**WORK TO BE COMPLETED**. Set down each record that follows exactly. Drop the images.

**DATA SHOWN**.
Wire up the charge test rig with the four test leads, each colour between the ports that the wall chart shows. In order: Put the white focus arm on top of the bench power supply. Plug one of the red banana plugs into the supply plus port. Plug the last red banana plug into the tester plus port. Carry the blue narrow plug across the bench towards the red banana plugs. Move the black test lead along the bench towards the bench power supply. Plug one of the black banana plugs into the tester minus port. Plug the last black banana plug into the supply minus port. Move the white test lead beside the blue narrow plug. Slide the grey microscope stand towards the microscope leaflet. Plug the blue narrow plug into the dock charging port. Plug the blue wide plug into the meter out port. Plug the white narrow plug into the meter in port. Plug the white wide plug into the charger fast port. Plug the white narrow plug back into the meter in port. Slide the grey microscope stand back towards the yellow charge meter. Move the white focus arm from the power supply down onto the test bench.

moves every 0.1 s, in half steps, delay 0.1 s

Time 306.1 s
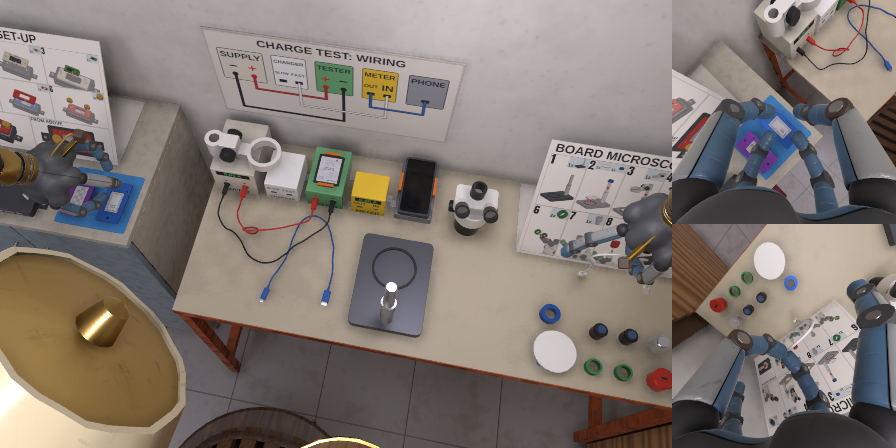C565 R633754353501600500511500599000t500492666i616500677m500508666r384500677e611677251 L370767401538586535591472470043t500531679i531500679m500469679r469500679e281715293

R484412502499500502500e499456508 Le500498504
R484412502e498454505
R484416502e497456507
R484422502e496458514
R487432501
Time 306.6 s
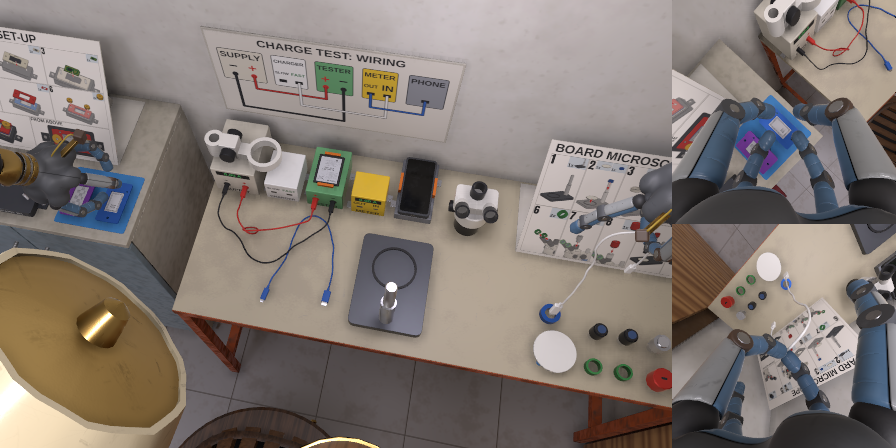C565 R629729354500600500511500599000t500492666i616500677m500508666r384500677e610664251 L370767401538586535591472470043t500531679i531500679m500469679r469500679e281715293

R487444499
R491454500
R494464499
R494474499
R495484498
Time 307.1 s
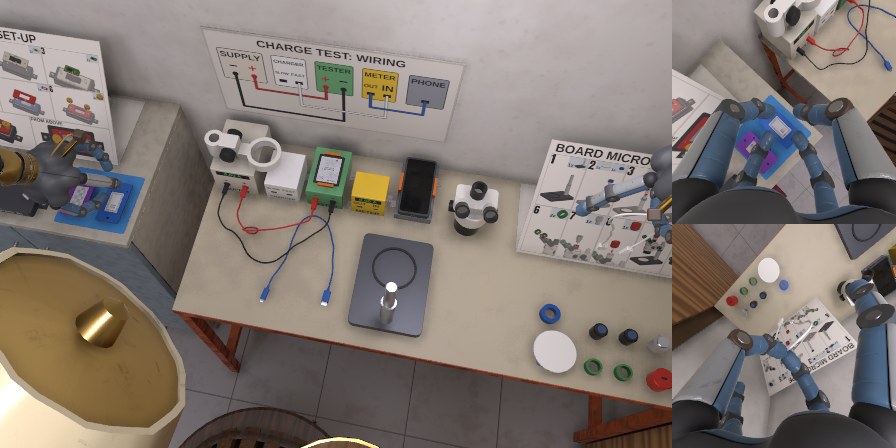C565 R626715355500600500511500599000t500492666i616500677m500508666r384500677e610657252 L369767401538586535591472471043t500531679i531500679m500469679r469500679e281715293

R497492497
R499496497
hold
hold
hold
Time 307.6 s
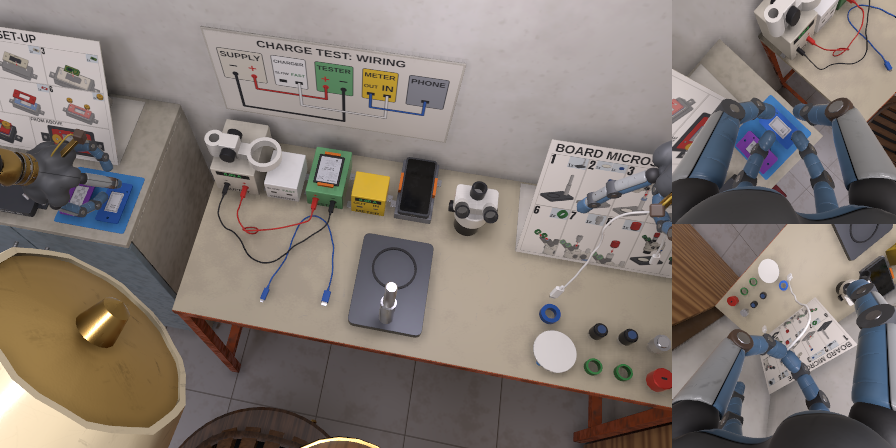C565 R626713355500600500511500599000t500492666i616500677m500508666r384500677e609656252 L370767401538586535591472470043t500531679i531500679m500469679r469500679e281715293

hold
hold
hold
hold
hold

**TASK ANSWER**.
Wire up the charge test rig with the four test leads, each colour between the ports that the wall chart shows. In order: Put the white focus arm on top of the bench power supply. Plug one of the red banana plugs into the supply plus port. Plug the last red banana plug into the tester plus port. Carry the blue narrow plug across the bench towards the red banana plugs. Move the black test lead along the bench towards the bench power supply. Plug one of the black banana plugs into the tester minus port. Plug the last black banana plug into the supply minus port. Move the white test lead beside the blue narrow plug. Slide the grey microscope stand towards the microscope leaflet. Plug the blue narrow plug into the dock charging port. Plug the blue wide plug into the meter out port. Plug the white narrow plug into the meter in port. Plug the white wide plug into the charger fast port. Plug the white narrow plug back into the meter in port. Slide the grey microscope stand back towards the yellow charge meter. Move the white focus arm from the power supply down onto the test bench.

moves every 0.1 s, in half steps, delay 0.1 s

Time 306.1 s
C565 R633754353501600500511500599000t500492666i616500677m500508666r384500677e611677251 L370767401538586535591472470043t500531679i531500679m500469679r469500679e281715293

R484412502499500502500e499456508 Le500498504
R484412502e498454505
R484416502e497456507
R484422502e496458514
R487432501
Time 306.6 s
C565 R629729354500600500511500599000t500492666i616500677m500508666r384500677e610664251 L370767401538586535591472470043t500531679i531500679m500469679r469500679e281715293

R487444499
R491454500
R494464499
R494474499
R495484498
Time 307.1 s
C565 R626715355500600500511500599000t500492666i616500677m500508666r384500677e610657252 L369767401538586535591472471043t500531679i531500679m500469679r469500679e281715293

R497492497
R499496497
hold
hold
hold
Time 307.6 s
C565 R626713355500600500511500599000t500492666i616500677m500508666r384500677e609656252 L370767401538586535591472470043t500531679i531500679m500469679r469500679e281715293

hold
hold
hold
hold
hold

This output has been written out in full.